UNITED STATES DISTRICT COURT EASTERN DISTRICT OF WISCONSIN


September 3, 2011

RMKE LLC AND CONTRACTORS SUPPLY SERVICES LLC, PLAINTIFF,
v.
JONES BLAIR COMPANY DOING BUSINESS AS NEOGARD, DEFENDANT.

The opinion of the court was delivered by: William C. Griesbach United States District Judge

ORDER GRANTING DEFENDANT'S MOTION TO DISMISS

Plaintiffs RMKE, LLC and Contractors Supply Services, LLC are Wisconsin limited liability companies based in Omro, Wisconsin. Defendant Jones Blair is a Texas corporation that manufactures and sells protective coatings. In 2008, Jones Blair and the plaintiffs entered into a manufacturer-distributor agreement under which the plaintiffs purchased and resold certain Jones Blair Neogard flooring and waterproofing products. The agreement also provided that the parties agreed that "any controversy relating to the terms of this agreement shall be settled by binding arbitration administered by the American Arbitration Association."

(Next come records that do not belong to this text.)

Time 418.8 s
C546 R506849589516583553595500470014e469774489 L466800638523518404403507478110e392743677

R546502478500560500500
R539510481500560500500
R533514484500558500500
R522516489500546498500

On June 10, 2011, plaintiffs commenced this action in the circuit court for Winnebago County. In their complaint, plaintiff alleged that Jones Blair violated the Wisconsin Fair Dealership Law (WFDL) by terminating the agreement without providing sufficient notice or an opportunity to cure the default as required under the WFDL. Defendants removed the case to federal court and have filed a motion to dismiss or, in the alternative, stay to allow arbitration.

Defendants indicate that arbitration is already proceeding in Texas pursuant to the terms of the agreement between the parties. Plaintiffs have not responded to defendant's motion.

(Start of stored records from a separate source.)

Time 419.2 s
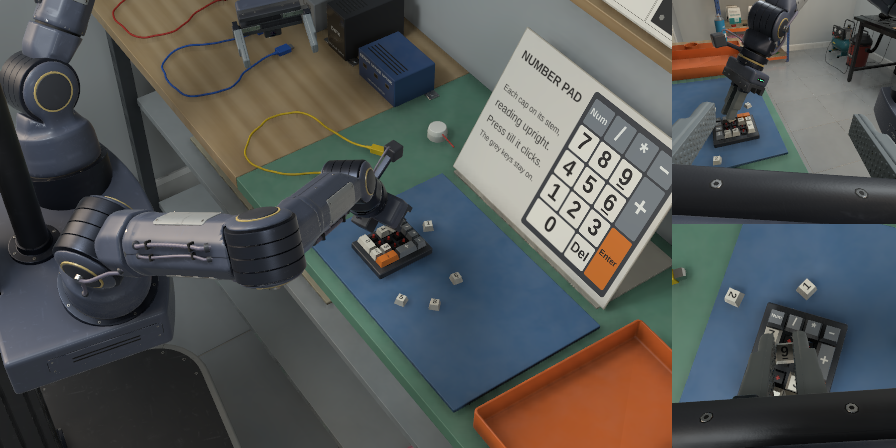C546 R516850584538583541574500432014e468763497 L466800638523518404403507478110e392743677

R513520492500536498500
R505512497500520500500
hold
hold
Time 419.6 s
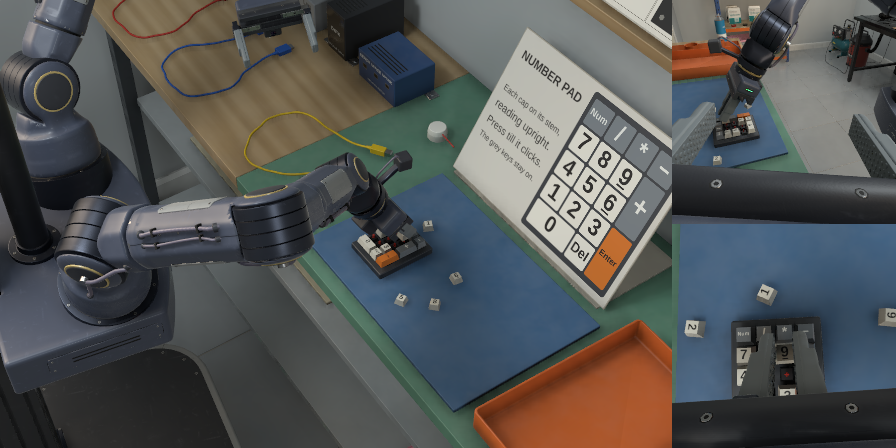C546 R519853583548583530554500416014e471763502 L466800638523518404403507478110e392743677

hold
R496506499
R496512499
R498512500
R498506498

Based on the petition for removal, it appears that the Court has jurisdiction over the matter pursuant to 28 U.S.C. § 1332. Though the owners of the Wisconsin LLCs are not identified, defendants allege, and it appears likely, that the LLCs are Wisconsin citizens. The defendant is a citizen of the state of Texas and the amount in controversy exceeds $75,000. Accordingly, the Court concludes that federal jurisdiction exists.

With respect to the merits, plaintiff has failed to respond to the defendants motion within the time allowed under the local rules. See Civil L.R. 7(b) (noting response to a motion due within 21 days after service on the nonmoving party). Having failed to respond, plaintiffs have waived or forfeited any argument in opposition to the motion. Moreover, it further appears from the brief filed in support of the motion that defendants are entitled to the relief requested. The parties agreed to arbitrate disputes that arose under the terms of their agreement. Plaintiffs commenced this lawsuit, however, to resolve just such a dispute. "If one party to a contract containing an arbitration clause attempts to avoid arbitration and files suit in the district court, the other party may move to stay or dismiss the action on the ground that the FAA requires the arbitration clause of the contract to be enforced." Volkswagon of America, Inc. v. Sud's of Peoria, Inc., 474 F3d 966, 970 (7th Cir. 2007). Accordingly, defendant's motion is granted and this matter is ordered dismissed. The dismissal is without prejudice.

William C. Griesbach

20110903

© 1992-2011 VersusLaw Inc.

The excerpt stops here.